This essay is dedicated to the elevation of the soul of Dalya Davida bas Yisroel.
I.
Let’s assume you have agreed, at least in theory, to avoid the mistake of all mistakes. You know that you do not exist entirely within the world, that place of objective interaction. On the contrary, it would be closer to the truth to say that the external world exists altogether within the self or soul. What are the consequences of this belief?
Today, it is rare to fundamentally distinguish the world from the soul or self because it is the explicit or implicit belief of many thinkers that the soul or self is merely a particular instance of the world, a particular slice of the world in a time or place possessing unusual (but by no means genuinely isolating or transcendent) qualities, such as “consciousness.” In the past, I have called this the Big Lie. These thinkers have an entire worldview that aims to explain the self in terms of the world (in the old philosophical parlance, to explain how the world causes the soul). Once something is fully explained in terms of something else, the choice of treating it as a separate thing becomes relatively arbitrary, a matter for aesthetics or ethics or the like. And nowadays, most of these self explainers explain themselves to be composed, like everything else, of matter.
“Matter” is a slippery term, so to avoid confusion, it will help to state upfront exactly what they mean by this. They do not necessarily subscribe to the thoroughly-debunked 18th- and 19th-century fantasy of a purely mechanistic clockwork universe, in which things are determined by the collision of particles conferring momentum like billiard balls.

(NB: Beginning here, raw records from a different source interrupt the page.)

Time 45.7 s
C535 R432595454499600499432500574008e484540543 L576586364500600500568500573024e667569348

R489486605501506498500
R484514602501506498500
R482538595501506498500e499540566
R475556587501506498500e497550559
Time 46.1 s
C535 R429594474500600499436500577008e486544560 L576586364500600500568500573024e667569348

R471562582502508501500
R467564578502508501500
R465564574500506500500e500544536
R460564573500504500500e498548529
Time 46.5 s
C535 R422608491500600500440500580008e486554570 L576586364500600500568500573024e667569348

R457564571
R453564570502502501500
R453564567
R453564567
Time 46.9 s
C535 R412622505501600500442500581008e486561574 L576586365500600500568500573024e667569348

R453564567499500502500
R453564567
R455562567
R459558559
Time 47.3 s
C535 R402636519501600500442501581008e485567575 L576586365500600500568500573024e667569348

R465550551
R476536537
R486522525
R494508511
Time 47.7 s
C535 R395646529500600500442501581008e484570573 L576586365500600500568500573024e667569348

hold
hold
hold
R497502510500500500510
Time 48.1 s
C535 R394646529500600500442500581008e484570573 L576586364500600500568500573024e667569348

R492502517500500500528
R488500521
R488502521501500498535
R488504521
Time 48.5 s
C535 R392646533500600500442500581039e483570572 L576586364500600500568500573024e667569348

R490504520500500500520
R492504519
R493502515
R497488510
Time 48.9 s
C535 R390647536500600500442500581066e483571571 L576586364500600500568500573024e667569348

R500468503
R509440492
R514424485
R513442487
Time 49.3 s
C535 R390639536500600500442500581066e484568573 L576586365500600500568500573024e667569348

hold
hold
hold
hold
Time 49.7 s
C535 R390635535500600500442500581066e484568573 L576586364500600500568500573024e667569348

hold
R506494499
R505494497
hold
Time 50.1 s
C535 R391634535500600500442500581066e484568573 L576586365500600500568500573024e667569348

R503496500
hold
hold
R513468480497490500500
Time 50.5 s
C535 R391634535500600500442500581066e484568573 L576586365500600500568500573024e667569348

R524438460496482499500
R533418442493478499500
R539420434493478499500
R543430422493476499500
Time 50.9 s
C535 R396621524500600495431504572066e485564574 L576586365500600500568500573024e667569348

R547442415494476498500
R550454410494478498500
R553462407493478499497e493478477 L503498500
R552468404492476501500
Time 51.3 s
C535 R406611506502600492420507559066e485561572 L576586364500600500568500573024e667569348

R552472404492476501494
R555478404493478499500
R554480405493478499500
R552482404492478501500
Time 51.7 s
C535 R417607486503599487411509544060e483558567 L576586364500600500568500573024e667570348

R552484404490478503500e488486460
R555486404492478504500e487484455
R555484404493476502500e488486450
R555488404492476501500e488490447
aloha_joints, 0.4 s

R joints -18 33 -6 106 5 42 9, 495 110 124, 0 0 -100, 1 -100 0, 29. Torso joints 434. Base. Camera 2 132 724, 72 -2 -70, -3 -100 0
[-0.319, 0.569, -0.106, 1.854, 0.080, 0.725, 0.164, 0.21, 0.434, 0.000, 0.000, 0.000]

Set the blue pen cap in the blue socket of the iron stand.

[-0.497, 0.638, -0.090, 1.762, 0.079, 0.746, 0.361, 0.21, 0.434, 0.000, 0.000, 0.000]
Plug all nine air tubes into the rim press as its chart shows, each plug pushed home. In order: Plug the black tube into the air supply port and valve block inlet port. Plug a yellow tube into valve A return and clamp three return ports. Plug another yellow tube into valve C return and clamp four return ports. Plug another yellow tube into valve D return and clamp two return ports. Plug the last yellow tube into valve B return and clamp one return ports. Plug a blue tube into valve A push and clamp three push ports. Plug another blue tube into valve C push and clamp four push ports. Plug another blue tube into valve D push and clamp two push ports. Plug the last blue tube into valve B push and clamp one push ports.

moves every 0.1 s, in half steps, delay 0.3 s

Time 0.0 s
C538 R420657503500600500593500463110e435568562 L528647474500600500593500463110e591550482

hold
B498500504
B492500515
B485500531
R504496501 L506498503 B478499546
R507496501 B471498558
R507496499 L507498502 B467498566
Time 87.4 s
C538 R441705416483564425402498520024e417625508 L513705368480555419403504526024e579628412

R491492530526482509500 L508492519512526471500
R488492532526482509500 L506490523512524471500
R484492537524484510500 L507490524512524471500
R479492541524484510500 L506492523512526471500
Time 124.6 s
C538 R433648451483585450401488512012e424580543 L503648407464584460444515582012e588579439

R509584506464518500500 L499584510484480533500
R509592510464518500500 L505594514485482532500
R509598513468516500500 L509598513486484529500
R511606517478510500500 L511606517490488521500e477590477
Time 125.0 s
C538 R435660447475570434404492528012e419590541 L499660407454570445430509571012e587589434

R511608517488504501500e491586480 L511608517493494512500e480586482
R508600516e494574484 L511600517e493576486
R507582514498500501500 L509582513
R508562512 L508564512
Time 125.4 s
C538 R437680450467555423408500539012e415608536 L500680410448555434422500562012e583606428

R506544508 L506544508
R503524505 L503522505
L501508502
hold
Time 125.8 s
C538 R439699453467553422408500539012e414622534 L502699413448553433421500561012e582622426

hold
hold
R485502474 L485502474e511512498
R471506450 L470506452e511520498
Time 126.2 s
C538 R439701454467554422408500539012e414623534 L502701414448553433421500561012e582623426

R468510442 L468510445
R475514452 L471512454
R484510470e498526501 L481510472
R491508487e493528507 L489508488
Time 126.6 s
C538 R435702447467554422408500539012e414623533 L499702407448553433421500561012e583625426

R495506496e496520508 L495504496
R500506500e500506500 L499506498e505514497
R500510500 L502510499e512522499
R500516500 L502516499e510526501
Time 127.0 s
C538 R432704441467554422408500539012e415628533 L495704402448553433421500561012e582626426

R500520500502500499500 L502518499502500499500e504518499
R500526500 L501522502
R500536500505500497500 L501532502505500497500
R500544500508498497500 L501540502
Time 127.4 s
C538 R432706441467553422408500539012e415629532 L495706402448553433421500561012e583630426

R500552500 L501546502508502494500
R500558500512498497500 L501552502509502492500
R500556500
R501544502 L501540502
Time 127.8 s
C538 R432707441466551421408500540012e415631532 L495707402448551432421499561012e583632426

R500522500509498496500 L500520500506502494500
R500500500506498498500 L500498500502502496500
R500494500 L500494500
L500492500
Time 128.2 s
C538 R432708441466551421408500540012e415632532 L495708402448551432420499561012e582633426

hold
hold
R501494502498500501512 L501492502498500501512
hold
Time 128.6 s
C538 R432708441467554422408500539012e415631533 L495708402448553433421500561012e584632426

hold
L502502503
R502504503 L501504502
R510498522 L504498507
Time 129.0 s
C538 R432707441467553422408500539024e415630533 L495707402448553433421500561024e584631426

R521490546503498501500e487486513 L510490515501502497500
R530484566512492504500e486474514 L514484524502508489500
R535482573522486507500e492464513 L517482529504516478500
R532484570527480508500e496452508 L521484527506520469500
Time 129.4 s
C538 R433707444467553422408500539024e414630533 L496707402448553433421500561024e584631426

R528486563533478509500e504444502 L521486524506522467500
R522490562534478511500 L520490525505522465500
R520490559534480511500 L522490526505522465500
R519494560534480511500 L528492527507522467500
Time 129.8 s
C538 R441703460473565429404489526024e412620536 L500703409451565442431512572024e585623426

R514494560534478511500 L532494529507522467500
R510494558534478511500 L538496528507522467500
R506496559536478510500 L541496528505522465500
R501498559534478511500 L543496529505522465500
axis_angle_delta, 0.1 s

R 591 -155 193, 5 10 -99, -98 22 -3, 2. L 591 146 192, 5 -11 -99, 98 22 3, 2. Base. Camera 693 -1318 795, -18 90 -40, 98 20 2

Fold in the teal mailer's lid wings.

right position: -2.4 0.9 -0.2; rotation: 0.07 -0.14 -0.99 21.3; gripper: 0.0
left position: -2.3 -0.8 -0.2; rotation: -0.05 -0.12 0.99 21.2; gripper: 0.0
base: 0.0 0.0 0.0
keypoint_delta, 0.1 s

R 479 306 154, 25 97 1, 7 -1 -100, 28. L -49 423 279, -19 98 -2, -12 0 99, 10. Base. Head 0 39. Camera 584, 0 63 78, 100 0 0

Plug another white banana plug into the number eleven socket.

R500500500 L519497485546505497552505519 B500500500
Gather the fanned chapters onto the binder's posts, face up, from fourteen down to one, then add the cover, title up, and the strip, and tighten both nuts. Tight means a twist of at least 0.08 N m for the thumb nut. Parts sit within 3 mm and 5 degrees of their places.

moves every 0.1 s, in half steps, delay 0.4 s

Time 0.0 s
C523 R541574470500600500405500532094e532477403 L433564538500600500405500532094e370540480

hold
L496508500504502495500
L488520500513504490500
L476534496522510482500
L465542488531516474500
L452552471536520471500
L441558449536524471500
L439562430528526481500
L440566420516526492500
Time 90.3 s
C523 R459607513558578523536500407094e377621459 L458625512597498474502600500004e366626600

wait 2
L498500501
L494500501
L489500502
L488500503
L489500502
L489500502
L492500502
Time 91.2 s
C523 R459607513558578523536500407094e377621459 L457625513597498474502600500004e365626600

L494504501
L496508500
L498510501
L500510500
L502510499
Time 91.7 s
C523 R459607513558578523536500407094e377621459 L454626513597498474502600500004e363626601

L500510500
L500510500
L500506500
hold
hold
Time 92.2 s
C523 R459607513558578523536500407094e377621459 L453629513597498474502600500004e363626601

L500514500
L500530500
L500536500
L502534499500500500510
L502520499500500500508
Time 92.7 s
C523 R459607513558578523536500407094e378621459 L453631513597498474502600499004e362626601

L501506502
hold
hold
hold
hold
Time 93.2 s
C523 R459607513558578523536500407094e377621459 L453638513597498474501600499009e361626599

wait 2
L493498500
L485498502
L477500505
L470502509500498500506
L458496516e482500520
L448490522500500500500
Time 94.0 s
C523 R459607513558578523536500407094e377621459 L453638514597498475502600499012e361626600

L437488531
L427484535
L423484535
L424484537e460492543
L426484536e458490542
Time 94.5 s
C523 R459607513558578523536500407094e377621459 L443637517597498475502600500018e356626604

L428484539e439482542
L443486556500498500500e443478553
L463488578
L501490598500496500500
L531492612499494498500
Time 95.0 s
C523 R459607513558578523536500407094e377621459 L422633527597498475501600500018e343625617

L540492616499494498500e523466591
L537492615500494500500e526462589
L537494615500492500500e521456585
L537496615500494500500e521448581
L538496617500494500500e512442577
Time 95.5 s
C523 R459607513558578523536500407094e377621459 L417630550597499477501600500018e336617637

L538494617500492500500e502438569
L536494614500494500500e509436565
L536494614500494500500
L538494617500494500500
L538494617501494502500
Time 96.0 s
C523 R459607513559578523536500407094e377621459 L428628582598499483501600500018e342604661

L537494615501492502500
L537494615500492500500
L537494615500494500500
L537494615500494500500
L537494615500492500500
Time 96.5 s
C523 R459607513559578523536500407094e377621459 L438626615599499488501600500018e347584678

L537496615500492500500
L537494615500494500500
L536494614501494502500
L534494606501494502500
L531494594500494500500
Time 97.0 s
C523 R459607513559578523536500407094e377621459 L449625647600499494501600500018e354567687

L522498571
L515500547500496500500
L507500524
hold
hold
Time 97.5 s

We live in a sophisticated age influenced by relativity and quantum mechanics, in which matter has been revealed to be energy, and the “billiard ball” particles fail to behave like any physical object familiar to the naked eye.
However, even with the old mechanism replaced, scientific naturalism remains. All things are made up of extended stuff. That stuff, in truth, possesses a small number of primary qualities such as mass and shape, but none of the rich variegated qualities we experience in day-to-day human life. An apple is an apple-shaped mass of colorless stuff ultimately defined by the vast number of particles it contains. Those particles aren’t red, and they don’t taste sweet. Almost all the qualities of our experience exist only in the experiencer's mind, a mind that participates in reality only through the material chain of cause and effect that can also be reduced to particles interacting according to generalized laws of nature described by mathematics. Furthermore, the prevailing wisdom is that “mind” and “experience” also, are nothing more than the very same interactions, perhaps in a much more complex, compounded form. In short, the world is made of matter, and you, as a human self, are merely a strange subset of that material world exhibiting much rarer characteristics like thinking, moving, seeing in colors, and writing books about why you’re nothing other than matter. You are just a particular bit of matter in a universe of matter. As one of the foremost formalizers of the materialist worldview sums it up:
[T]here is only one sort of stuff, namely matter—the physical stuff of physics, chemistry, and physiology—and the mind is somehow nothing but a physical phenomenon. In short, the mind is the brain. According to the materialists, we can (in principle!) account for every mental phenomenon using the same
physical principles, laws, and raw materials that suffice to explain radioactivity, continental drift, photosynthesis, reproduction, nutrition, and growth.1
Although there are other ways to make the mistake of all mistakes, such as becoming intimidated by the spiritual qualities of the external world, its most common form by far is this physical, material conception. If we are to free the self from this error and thereby from exile, we must fight against its assumptions at every step. If we are to gain the requisite self-confidence—the literal confidence of a self that has been created by G-d—we must refuse the materialist worldview. You, a self, do not arise from the material universe.